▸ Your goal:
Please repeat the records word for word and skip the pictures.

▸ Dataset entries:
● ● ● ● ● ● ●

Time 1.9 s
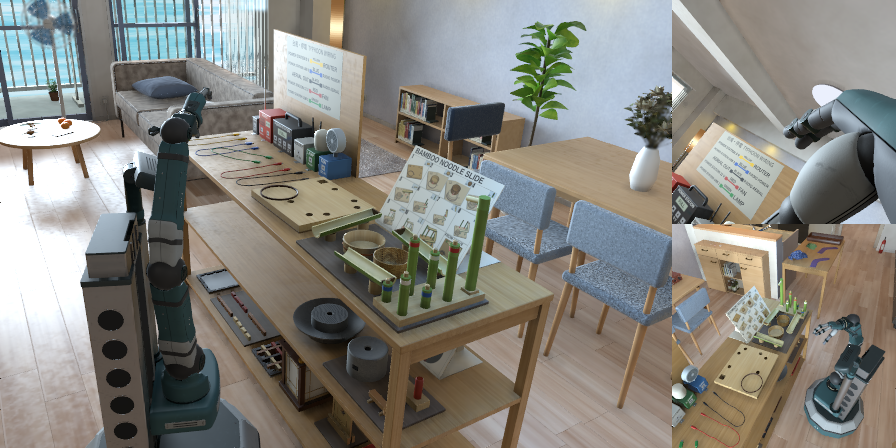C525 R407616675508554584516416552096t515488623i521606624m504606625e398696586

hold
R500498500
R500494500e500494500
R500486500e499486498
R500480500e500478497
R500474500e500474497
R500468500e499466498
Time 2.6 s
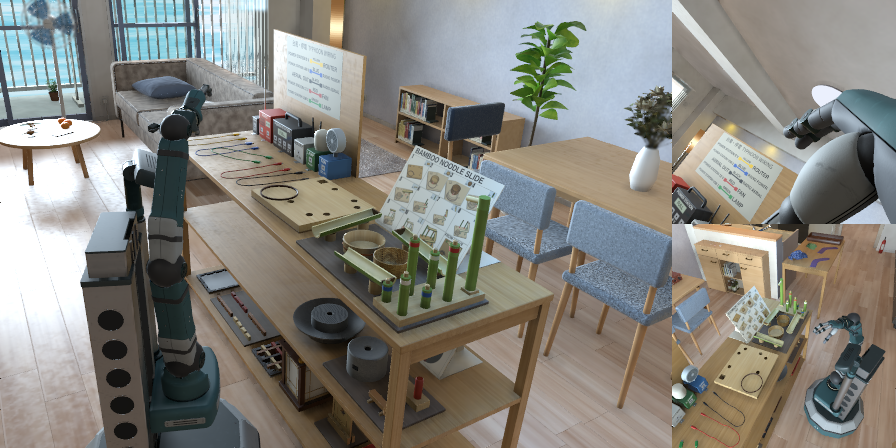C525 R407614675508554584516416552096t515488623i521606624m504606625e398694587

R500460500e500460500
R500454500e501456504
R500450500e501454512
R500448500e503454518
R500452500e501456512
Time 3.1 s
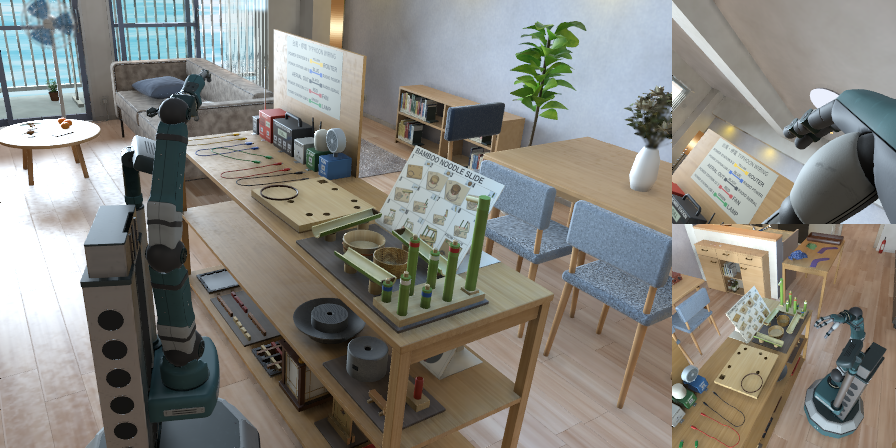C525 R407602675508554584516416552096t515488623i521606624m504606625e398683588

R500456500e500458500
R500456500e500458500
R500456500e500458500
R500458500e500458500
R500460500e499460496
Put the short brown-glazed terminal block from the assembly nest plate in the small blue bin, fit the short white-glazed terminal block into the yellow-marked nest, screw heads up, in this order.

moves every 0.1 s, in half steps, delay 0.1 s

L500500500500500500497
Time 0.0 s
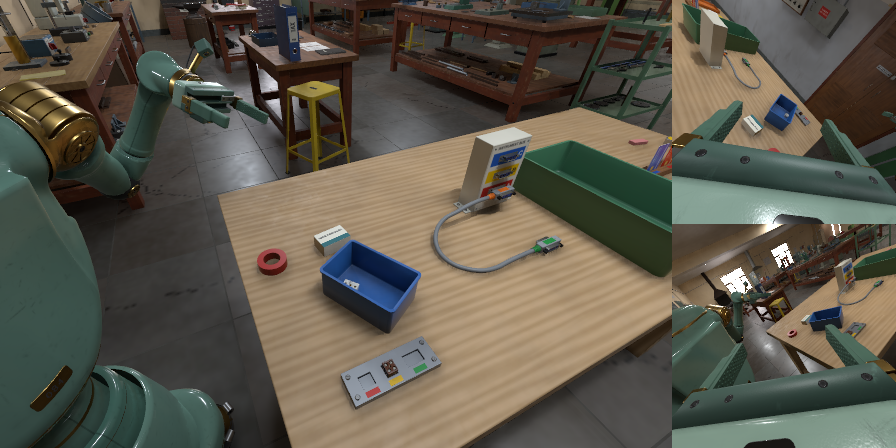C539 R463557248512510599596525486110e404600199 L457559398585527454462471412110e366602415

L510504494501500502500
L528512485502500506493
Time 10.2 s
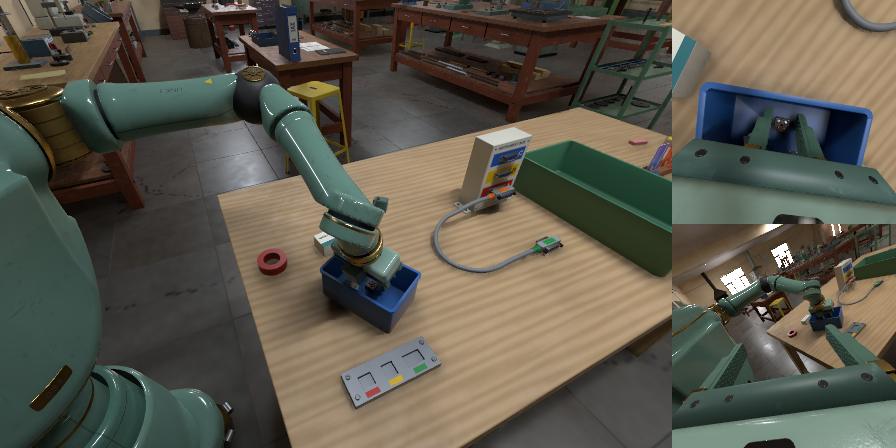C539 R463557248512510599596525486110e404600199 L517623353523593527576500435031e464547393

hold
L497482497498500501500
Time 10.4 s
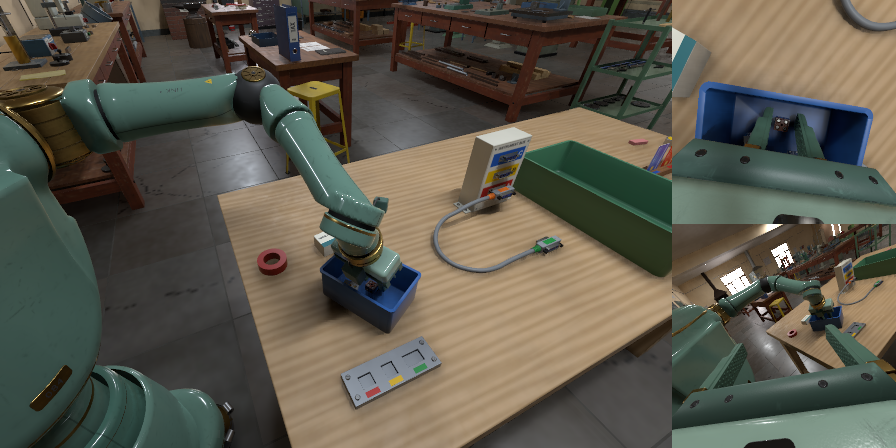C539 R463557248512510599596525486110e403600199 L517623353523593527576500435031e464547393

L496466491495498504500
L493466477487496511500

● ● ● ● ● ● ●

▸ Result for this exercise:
Time 1.9 s
C525 R407616675508554584516416552096t515488623i521606624m504606625e398696586

hold
R500498500
R500494500e500494500
R500486500e499486498
R500480500e500478497
R500474500e500474497
R500468500e499466498
Time 2.6 s
C525 R407614675508554584516416552096t515488623i521606624m504606625e398694587

R500460500e500460500
R500454500e501456504
R500450500e501454512
R500448500e503454518
R500452500e501456512
Time 3.1 s
C525 R407602675508554584516416552096t515488623i521606624m504606625e398683588

R500456500e500458500
R500456500e500458500
R500456500e500458500
R500458500e500458500
R500460500e499460496
Put the short brown-glazed terminal block from the assembly nest plate in the small blue bin, fit the short white-glazed terminal block into the yellow-marked nest, screw heads up, in this order.

moves every 0.1 s, in half steps, delay 0.1 s

L500500500500500500497
Time 0.0 s
C539 R463557248512510599596525486110e404600199 L457559398585527454462471412110e366602415

L510504494501500502500
L528512485502500506493
Time 10.2 s
C539 R463557248512510599596525486110e404600199 L517623353523593527576500435031e464547393

hold
L497482497498500501500
Time 10.4 s
C539 R463557248512510599596525486110e403600199 L517623353523593527576500435031e464547393

L496466491495498504500
L493466477487496511500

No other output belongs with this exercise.